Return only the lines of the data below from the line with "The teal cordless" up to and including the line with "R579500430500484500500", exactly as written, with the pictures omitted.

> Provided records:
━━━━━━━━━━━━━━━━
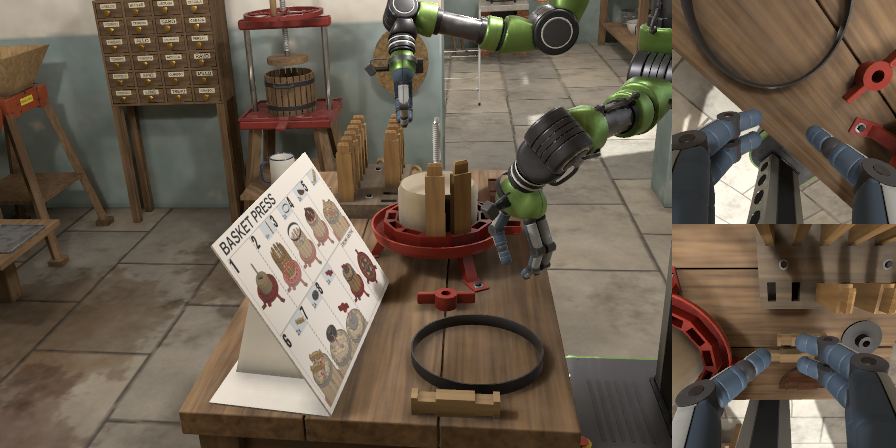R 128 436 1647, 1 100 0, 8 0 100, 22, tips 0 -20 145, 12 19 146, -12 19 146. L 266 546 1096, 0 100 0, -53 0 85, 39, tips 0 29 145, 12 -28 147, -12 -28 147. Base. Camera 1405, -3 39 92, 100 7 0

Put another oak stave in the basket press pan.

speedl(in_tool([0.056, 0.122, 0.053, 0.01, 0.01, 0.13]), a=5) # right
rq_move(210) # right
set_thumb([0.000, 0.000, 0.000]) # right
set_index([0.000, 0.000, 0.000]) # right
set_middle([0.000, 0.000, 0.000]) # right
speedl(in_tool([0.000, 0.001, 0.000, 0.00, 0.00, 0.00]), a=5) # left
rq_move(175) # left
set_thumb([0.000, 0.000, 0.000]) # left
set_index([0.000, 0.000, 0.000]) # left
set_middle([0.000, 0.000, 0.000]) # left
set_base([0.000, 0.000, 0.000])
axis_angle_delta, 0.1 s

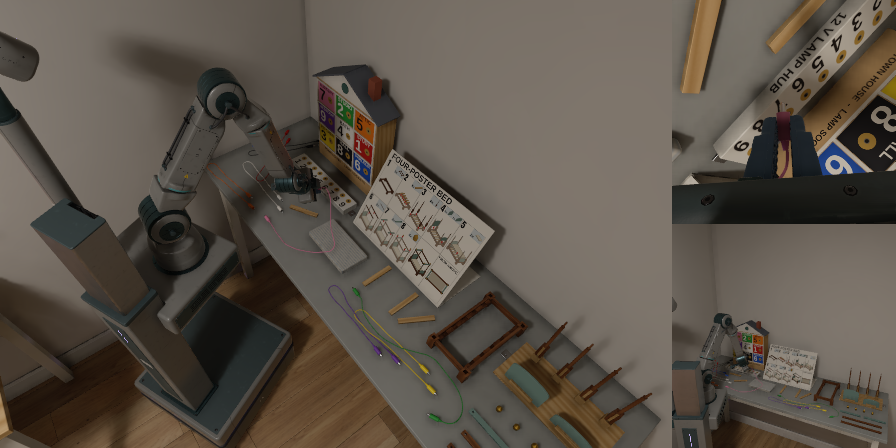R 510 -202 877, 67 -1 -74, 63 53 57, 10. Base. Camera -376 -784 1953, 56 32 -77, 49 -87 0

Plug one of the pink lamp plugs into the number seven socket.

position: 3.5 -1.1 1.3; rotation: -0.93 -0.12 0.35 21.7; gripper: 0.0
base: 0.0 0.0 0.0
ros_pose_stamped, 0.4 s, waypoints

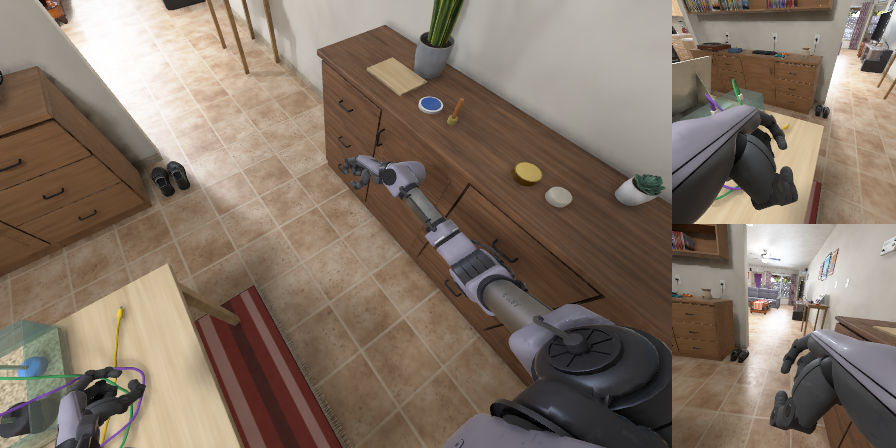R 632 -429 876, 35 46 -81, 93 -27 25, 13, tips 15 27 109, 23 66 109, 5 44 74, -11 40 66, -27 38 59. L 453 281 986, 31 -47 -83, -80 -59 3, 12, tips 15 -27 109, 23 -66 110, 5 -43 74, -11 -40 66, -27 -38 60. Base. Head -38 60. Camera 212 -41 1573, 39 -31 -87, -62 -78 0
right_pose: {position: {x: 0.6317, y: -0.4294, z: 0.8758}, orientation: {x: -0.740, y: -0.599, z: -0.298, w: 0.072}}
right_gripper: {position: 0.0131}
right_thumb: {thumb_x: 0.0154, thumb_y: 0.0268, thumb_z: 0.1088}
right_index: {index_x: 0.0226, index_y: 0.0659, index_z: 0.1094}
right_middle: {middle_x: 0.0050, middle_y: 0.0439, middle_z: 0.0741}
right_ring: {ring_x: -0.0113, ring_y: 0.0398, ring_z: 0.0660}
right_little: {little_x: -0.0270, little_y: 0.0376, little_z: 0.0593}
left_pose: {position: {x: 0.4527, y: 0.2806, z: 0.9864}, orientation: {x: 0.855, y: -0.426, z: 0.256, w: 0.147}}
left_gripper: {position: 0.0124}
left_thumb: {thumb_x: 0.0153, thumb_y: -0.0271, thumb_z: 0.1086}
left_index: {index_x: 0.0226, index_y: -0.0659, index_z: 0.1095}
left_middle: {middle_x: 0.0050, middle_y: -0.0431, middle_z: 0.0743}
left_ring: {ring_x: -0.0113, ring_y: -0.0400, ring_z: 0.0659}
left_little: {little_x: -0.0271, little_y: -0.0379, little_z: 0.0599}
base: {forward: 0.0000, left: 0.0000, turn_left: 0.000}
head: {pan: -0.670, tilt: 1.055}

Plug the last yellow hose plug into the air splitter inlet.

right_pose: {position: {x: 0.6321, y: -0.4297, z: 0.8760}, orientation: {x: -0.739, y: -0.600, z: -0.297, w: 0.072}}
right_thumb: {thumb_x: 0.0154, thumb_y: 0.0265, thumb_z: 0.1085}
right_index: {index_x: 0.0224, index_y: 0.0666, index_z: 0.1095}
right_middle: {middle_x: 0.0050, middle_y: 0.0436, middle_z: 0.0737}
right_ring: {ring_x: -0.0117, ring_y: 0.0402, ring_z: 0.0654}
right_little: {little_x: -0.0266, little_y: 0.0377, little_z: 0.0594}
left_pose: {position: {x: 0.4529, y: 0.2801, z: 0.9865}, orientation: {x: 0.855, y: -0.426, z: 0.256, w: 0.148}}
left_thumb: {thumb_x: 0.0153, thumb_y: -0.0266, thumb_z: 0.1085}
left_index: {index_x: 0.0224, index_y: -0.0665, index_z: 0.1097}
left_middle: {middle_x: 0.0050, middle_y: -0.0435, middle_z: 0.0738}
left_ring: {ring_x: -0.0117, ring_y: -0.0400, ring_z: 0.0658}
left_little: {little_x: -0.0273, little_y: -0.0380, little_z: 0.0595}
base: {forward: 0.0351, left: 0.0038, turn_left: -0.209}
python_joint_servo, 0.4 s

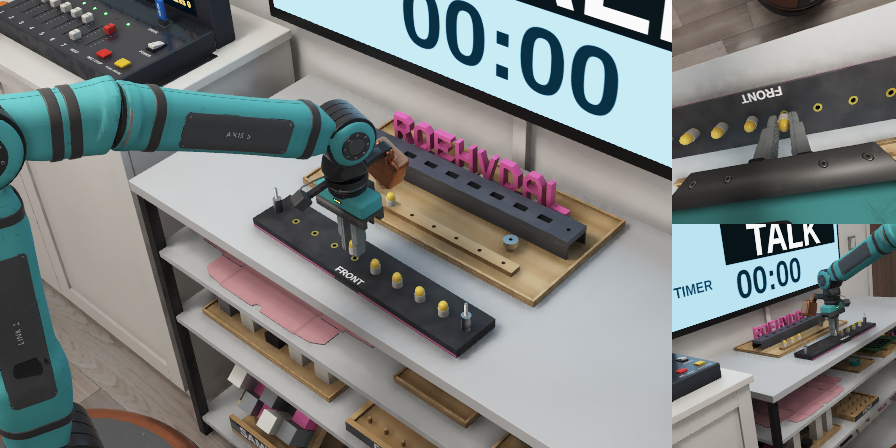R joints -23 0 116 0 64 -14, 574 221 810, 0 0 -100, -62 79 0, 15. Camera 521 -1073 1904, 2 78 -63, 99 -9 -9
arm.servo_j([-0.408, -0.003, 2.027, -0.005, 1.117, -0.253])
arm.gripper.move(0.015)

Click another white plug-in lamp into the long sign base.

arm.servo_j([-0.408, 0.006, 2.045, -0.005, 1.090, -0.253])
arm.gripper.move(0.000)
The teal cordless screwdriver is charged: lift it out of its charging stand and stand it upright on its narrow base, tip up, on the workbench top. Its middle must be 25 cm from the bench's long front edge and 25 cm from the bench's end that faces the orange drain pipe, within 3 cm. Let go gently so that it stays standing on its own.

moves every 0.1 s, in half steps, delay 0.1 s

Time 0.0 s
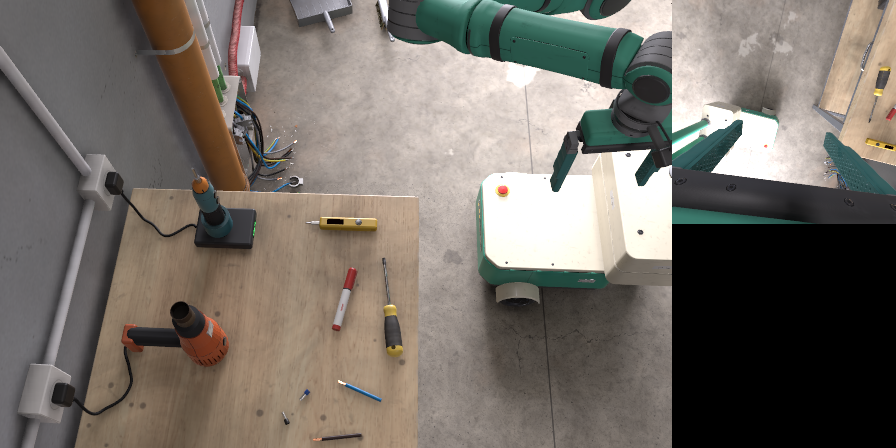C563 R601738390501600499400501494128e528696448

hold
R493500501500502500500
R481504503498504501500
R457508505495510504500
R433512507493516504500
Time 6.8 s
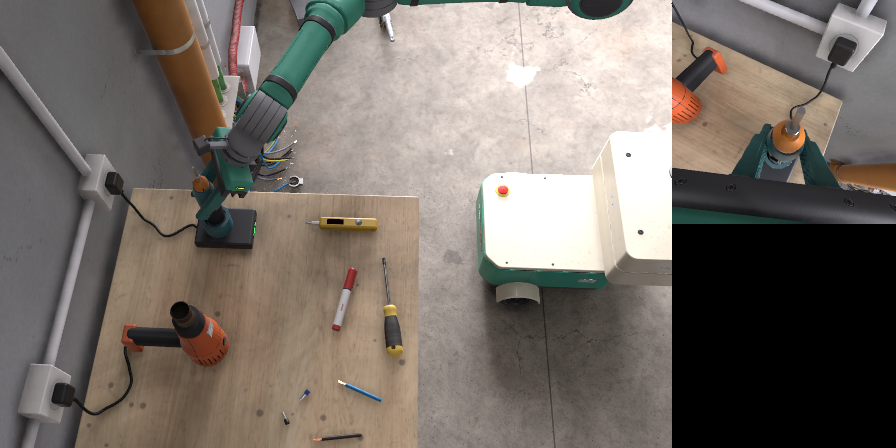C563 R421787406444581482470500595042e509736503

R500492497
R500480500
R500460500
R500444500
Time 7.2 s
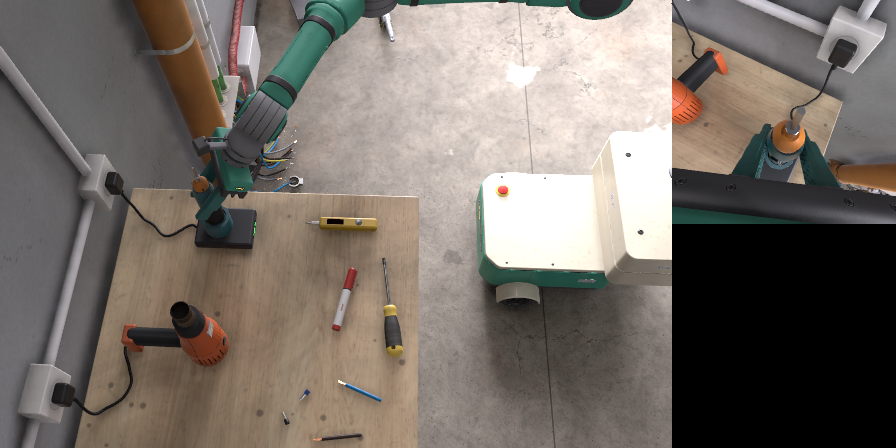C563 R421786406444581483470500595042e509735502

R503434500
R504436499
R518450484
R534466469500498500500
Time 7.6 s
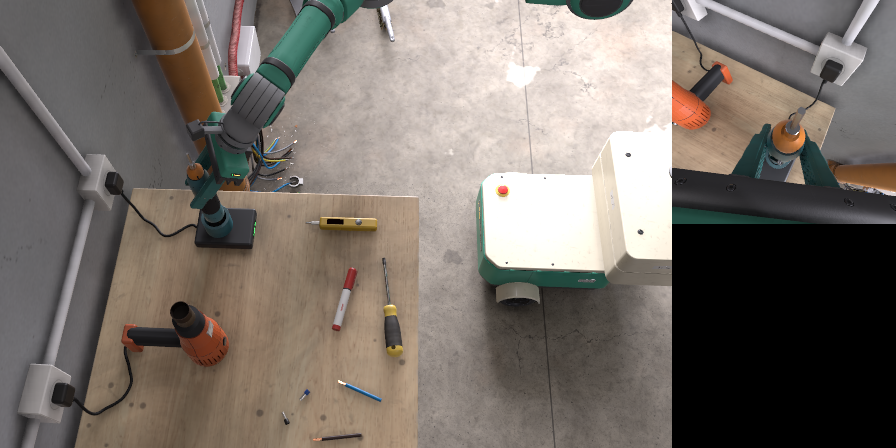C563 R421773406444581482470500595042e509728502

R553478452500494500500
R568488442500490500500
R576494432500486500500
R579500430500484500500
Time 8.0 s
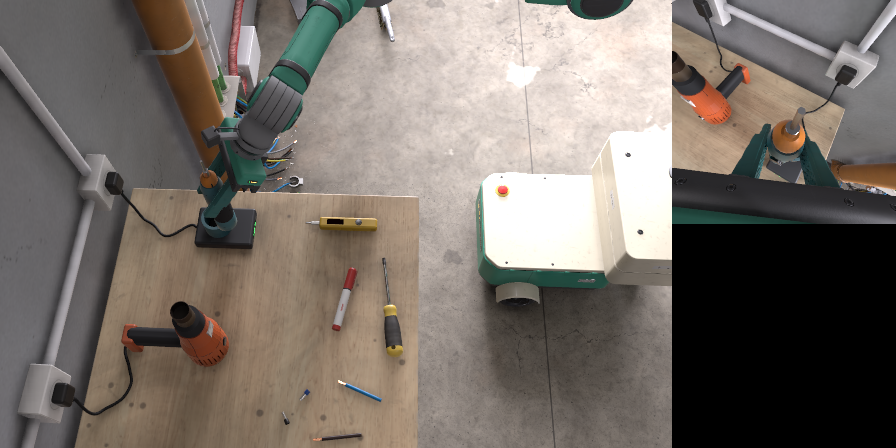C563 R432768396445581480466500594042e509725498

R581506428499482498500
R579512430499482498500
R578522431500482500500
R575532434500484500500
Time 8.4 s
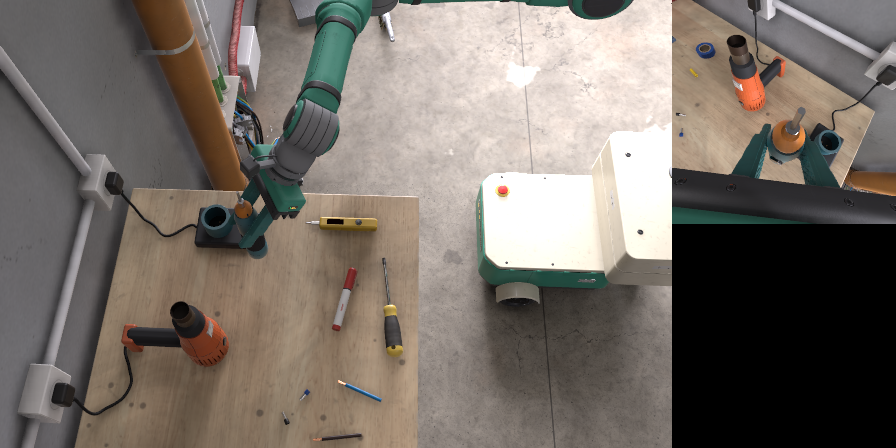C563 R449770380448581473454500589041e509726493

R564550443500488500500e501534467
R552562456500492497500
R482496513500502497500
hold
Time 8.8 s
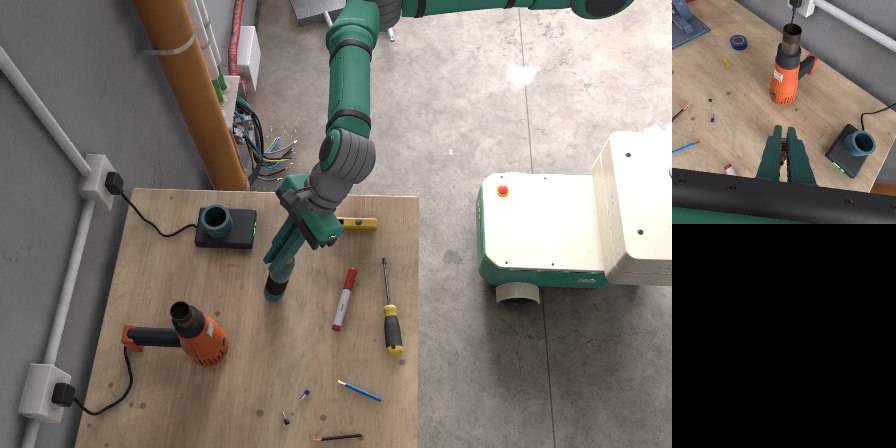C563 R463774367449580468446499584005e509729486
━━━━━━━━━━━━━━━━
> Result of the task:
The teal cordless screwdriver is charged: lift it out of its charging stand and stand it upright on its narrow base, tip up, on the workbench top. Its middle must be 25 cm from the bench's long front edge and 25 cm from the bench's end that faces the orange drain pipe, within 3 cm. Let go gently so that it stays standing on its own.

moves every 0.1 s, in half steps, delay 0.1 s

Time 0.0 s
C563 R601738390501600499400501494128e528696448

hold
R493500501500502500500
R481504503498504501500
R457508505495510504500
R433512507493516504500
Time 6.8 s
C563 R421787406444581482470500595042e509736503

R500492497
R500480500
R500460500
R500444500
Time 7.2 s
C563 R421786406444581483470500595042e509735502

R503434500
R504436499
R518450484
R534466469500498500500
Time 7.6 s
C563 R421773406444581482470500595042e509728502

R553478452500494500500
R568488442500490500500
R576494432500486500500
R579500430500484500500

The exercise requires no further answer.